Article ID Journal Published Year Pages File Type
5738341 Neuroscience Letters 2017 7 Pages PDF
Abstract
Because stress is a significant risk factor for depression, many animal models of depression employ chronic stress as a precipitating event. However, almost without exception, stress-induced animal models of depression focus on a single bout of depression and therefore, they do not provide any means to understand the typical cycling of mood observed in most patients with depression. Here we assessed whether repeated cycles of exposure to the stress hormone corticosterone would sensitize depression-like behavior. Rats were treated with corticosterone (CORT; 20 or 40 mg/kg) or vehicle for two cycles (21 days each), followed by a 21-day recovery period. Depression-like behavior was assessed via repeated forced swim tests (FSTs) in the middle and at the end of each CORT treatment and at the end of each recovery period. Our results showed that CORT administration for two cycles produces increasingly greater effects on depression-like behavior and a decrease in recovery between cycles.

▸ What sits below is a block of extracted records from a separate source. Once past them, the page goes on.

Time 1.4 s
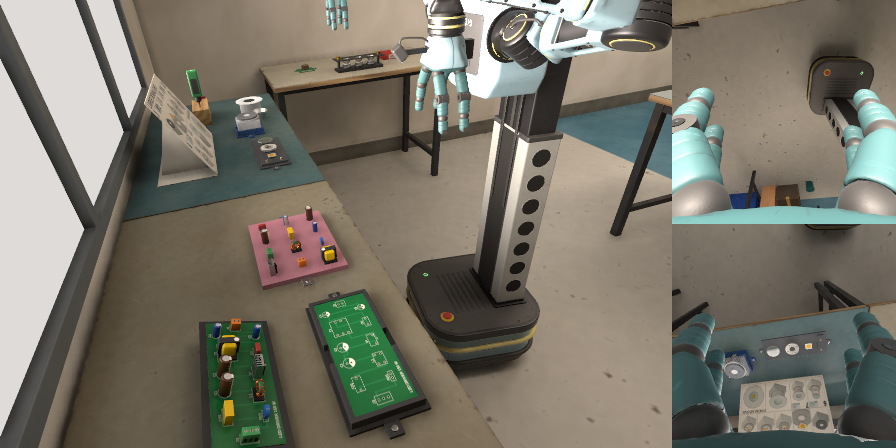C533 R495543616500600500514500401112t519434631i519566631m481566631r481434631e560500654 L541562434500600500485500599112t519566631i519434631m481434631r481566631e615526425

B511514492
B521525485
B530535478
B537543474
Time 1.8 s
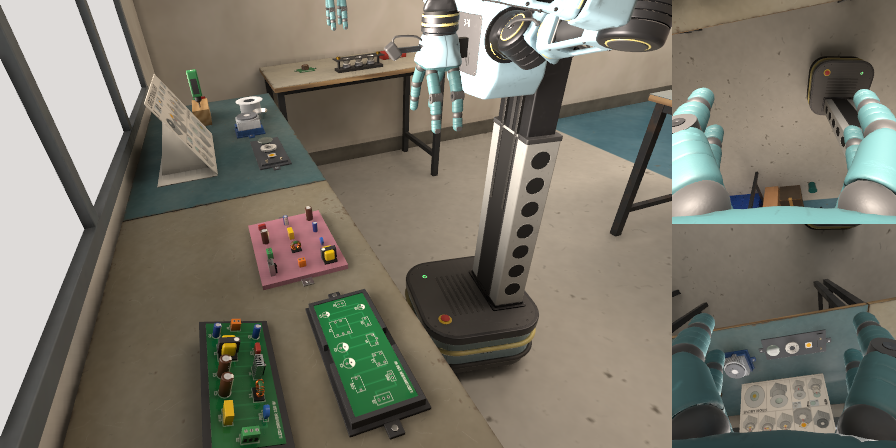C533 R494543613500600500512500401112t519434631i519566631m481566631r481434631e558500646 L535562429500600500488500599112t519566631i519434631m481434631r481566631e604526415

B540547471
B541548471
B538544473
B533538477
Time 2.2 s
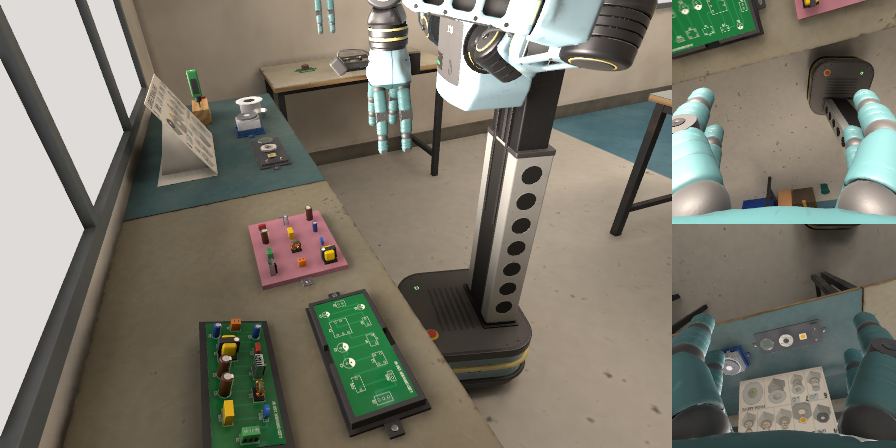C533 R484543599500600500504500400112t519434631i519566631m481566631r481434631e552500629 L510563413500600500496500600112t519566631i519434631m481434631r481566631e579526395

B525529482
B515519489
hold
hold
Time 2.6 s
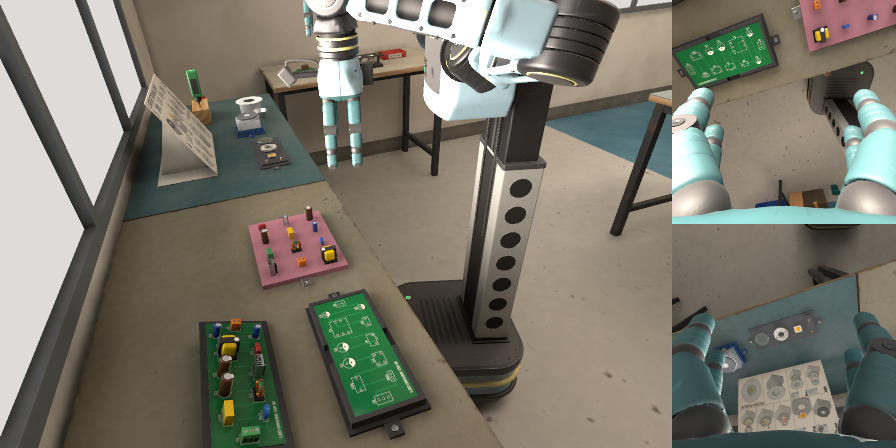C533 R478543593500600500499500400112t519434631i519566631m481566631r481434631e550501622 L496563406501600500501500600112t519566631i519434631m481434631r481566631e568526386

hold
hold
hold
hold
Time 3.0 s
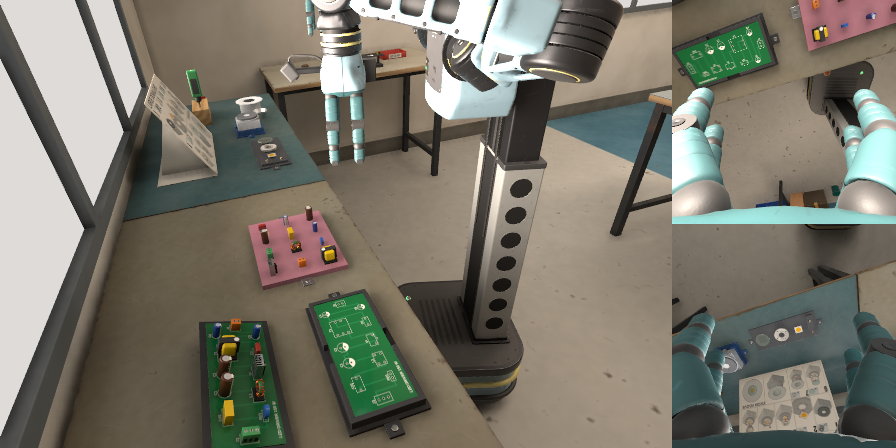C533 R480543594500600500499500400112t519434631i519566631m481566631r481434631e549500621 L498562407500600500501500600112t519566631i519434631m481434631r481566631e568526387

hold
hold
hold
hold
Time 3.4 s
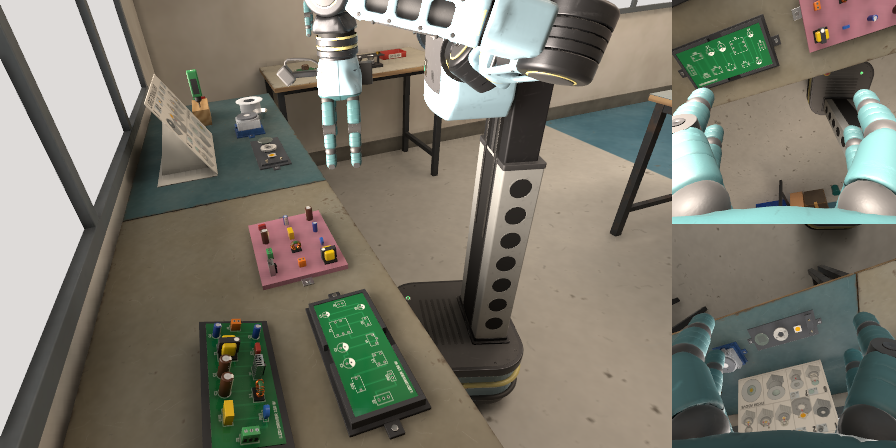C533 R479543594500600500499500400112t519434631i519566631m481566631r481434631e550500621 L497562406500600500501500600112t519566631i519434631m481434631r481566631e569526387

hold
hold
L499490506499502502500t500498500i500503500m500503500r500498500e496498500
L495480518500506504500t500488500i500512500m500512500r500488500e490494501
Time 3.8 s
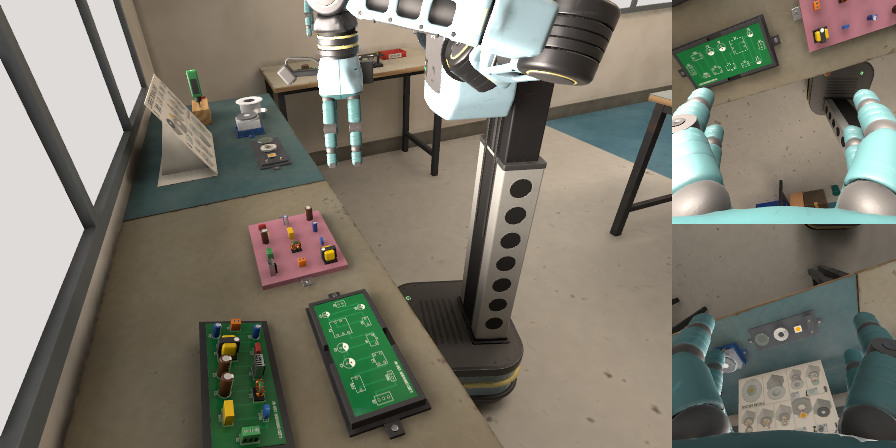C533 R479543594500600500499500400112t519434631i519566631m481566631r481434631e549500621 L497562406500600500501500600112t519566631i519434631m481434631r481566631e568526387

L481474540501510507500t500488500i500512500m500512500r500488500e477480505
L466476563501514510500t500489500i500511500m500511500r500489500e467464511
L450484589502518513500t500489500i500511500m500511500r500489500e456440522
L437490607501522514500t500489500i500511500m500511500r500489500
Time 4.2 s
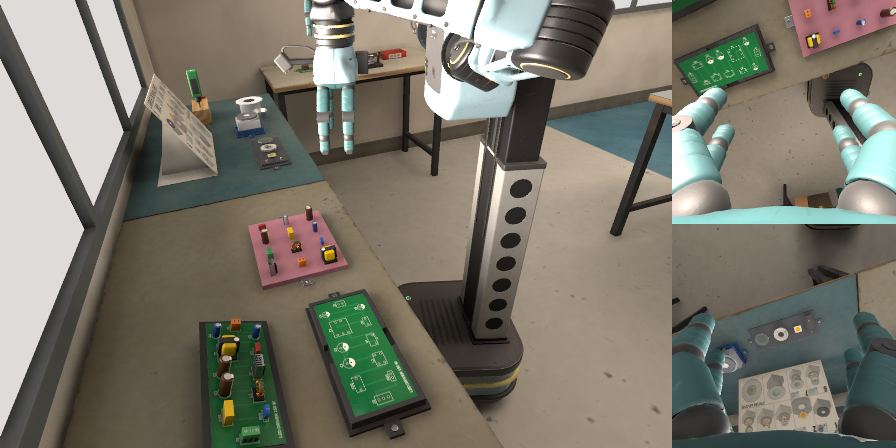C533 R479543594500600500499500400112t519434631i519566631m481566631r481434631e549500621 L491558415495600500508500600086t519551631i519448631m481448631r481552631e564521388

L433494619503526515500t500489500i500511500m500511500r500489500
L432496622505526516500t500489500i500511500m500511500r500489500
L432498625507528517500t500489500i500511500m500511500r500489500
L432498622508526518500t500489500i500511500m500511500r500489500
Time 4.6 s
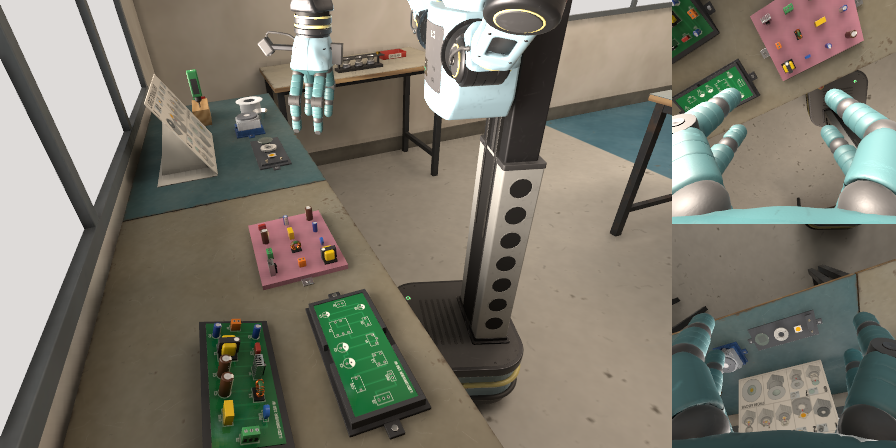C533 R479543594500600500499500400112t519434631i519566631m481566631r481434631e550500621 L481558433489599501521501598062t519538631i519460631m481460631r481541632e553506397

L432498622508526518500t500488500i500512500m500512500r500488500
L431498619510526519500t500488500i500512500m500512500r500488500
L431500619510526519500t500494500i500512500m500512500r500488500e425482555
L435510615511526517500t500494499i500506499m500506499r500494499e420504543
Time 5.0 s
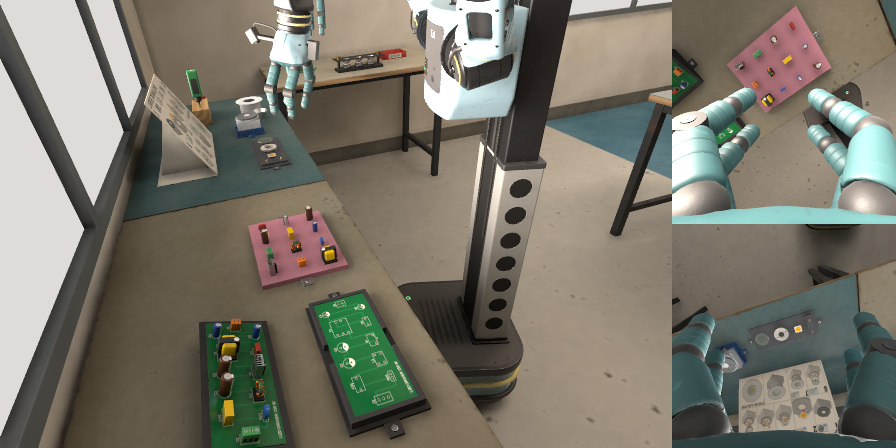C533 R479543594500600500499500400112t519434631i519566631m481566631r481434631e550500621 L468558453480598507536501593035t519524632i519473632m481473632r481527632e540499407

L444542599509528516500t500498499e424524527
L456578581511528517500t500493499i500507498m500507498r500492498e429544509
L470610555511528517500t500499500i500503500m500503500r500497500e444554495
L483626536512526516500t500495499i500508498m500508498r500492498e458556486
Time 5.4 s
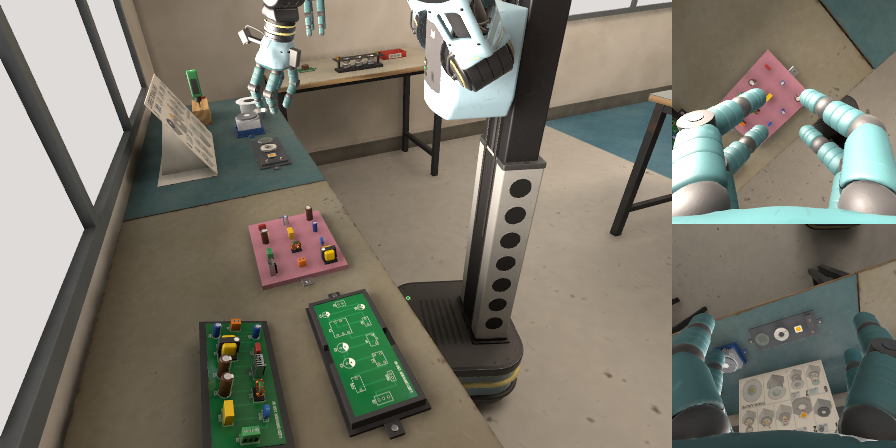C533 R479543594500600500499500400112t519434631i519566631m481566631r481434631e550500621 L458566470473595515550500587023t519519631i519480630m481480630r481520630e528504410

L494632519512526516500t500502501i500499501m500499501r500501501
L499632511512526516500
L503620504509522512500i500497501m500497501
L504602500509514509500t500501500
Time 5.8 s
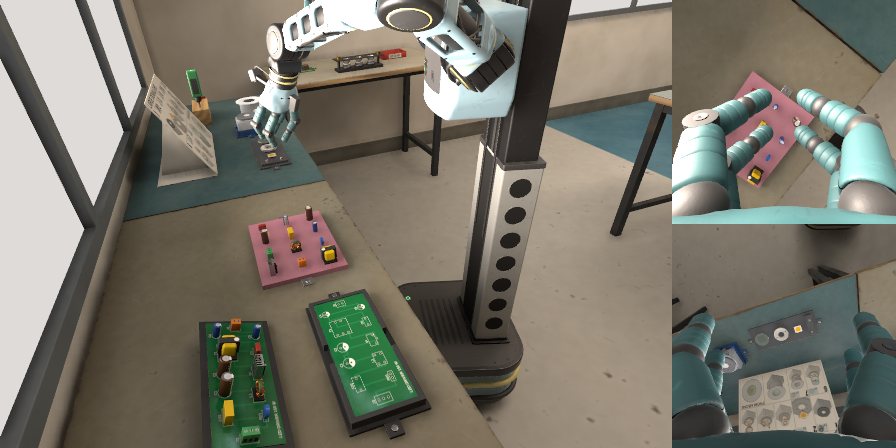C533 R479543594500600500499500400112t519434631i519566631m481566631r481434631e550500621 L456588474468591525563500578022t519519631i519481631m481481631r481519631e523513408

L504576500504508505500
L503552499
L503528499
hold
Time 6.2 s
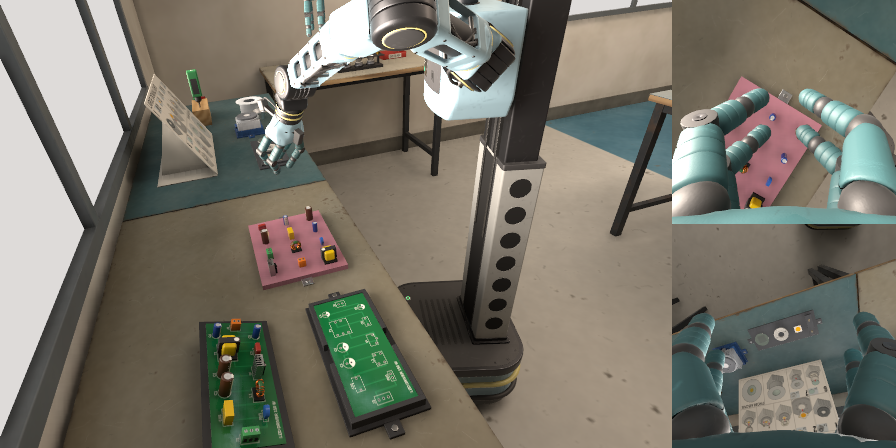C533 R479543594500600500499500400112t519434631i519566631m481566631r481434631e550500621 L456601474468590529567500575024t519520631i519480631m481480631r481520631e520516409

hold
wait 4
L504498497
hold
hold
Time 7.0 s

Potential confounding effects of body weight and repetitive behavioral testing are considered in the interpretation of these effects. Our approach of using more than one cycle of CORT exposure provides strong face validity as it mimics several aspects of human depression. The use of multiple cycles of CORT exposure may provide a means to study the episode recurrence seen in more than 70% of patients with depression.